Interesting to hear that the "neutral" fins position is practically unaffected through the normal speed range of BA.
I suppose that the difference might be more relevant on faster vessels, but I'm just guessing now.
Just one question: maybe I'm alone in being confused by your "4° out": you mean 4 degrees inward, I suppose?
I mean, with the forward side of the fins closer to the keel than the aft side, correct?
If it were the other way round, I would really struggle to understand why...

 

[BartW]

The fin tale is turned 4* “out from center..? Just how you look at it ...

You were onboard when we did that test iirc, with AC and the engineer from CMC..

 

[MapisM]

Aha, was that tested in that occasion?
Your memory is obviously better than mine!

 

[northwind]

Hi Vas

Ref your need for a longer usb cable, have you thought about using the serial tx/rx from this arduino to another one connected to your laptop? Length of cable would be less of an issue this way.

 

[vas]

thanks for the all the comments, some replies at the end of the post.

some thoughts on roll and subsequent fin movements.

First of all I understand that roll creates forces on the boat that have a sinusoidal form.
minimised/zeroed when the boat reaches both ends of the travel, maximum when boat passes the rest mid point.

Using the accelerator values of the 9DOF chip I was moving the fins from one end to the other when value was changing from plus to minus iow when boat was passing the rest/mid point. Obviously this is way too late.
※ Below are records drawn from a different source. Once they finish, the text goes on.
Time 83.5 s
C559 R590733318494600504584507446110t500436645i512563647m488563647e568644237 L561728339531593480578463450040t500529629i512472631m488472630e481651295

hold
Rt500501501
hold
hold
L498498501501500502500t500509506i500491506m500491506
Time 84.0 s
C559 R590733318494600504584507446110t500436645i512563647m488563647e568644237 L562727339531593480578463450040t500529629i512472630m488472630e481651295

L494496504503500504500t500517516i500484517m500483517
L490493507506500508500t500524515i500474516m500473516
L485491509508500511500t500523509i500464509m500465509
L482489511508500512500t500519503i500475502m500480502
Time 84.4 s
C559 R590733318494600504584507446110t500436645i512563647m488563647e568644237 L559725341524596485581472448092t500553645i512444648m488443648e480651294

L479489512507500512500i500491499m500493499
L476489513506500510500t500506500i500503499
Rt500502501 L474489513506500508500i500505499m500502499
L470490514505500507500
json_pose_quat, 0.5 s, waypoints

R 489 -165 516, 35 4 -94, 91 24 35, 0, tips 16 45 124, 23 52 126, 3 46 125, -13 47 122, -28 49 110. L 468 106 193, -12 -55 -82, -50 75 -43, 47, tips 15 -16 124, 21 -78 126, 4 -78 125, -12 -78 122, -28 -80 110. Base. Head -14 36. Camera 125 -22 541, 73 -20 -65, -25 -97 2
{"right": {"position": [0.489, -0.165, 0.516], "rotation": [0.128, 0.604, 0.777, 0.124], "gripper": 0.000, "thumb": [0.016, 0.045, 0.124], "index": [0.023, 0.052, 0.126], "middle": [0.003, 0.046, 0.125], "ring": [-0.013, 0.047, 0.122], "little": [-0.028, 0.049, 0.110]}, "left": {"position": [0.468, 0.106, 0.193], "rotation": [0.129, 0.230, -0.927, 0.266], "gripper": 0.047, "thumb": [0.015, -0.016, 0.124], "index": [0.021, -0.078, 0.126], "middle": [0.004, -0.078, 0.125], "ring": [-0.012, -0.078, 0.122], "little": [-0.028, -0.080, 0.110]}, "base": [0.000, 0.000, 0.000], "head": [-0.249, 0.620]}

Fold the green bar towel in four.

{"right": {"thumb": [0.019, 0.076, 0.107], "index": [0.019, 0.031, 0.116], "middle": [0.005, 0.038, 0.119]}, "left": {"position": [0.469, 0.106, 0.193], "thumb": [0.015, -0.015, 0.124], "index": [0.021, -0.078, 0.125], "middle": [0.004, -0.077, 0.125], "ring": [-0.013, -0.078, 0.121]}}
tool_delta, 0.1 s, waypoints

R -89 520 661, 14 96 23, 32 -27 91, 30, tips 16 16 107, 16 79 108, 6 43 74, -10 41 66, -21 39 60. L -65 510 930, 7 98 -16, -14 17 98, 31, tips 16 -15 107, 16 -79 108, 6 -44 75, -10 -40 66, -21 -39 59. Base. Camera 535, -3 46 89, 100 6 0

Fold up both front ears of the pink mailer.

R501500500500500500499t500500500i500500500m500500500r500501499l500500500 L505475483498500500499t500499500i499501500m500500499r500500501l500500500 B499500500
In an ideal world, you'd like to have the fins move in an inverted sinusoidal maner (measuring amplitute of movement and hence forces induced by the fins) compared to the boat roll forces adding a bit of phase shift by moving fins just before things happen. On a sketch I did, I could have something like 6 fin position changes within a full roll movement (half, full, half again, straight, half, full the other way again, and all over again). I could also have 10 or a hundred, but even six is silly. Reason is that giving instructions to the fins, relays firing up, feedback loop working, sorting new placement etc will take some time. Banging the pressure up and down all the time wont be particularly good for the longevity of the system. A set of proportional valves would be nice, but they cost more than what I paid for the whole setup todate, so not rushing to get them as yet.

Considering the slight delay of the fins moving about, ver2 of the s/w will use both gyro and accel and effectively do the simple job of STARTING to change the fins at approx 3/4 + of the full end to end movement. This means that the fins will be in the NEW position (other end of their travel) after the boat reaches the end of the roll and starts rolling back. So WHEN it starts rolling back, the fins will be already creating full opposite forces.

I'm not particularly happy that the fins will be at full whack everytime boat is passing the rest/mid point but I imagine all systems do that.
However, a combo of gyro and accel data will help me reduce amplitude of fin movement when seas are flatter/flat and when the system effectively reduces roll, so that I wont get the effect shown on the last video. BTW, that's actually how I was altering and testing roll using the simple 1K pot wired to the arduino and linked to fin movement amplitude.

To recap, fins move just before the end of the roll on either side.
Speed, roll angle, roll accel data will help slowly reduce fin travel as roll is reduced, getting them to parked position when things are flat.

Any ideas or objections welcomed!

Kevin, please do post your PM to me to the thread. It wont harm anyone, just give the framework for controlling the movement of the fins.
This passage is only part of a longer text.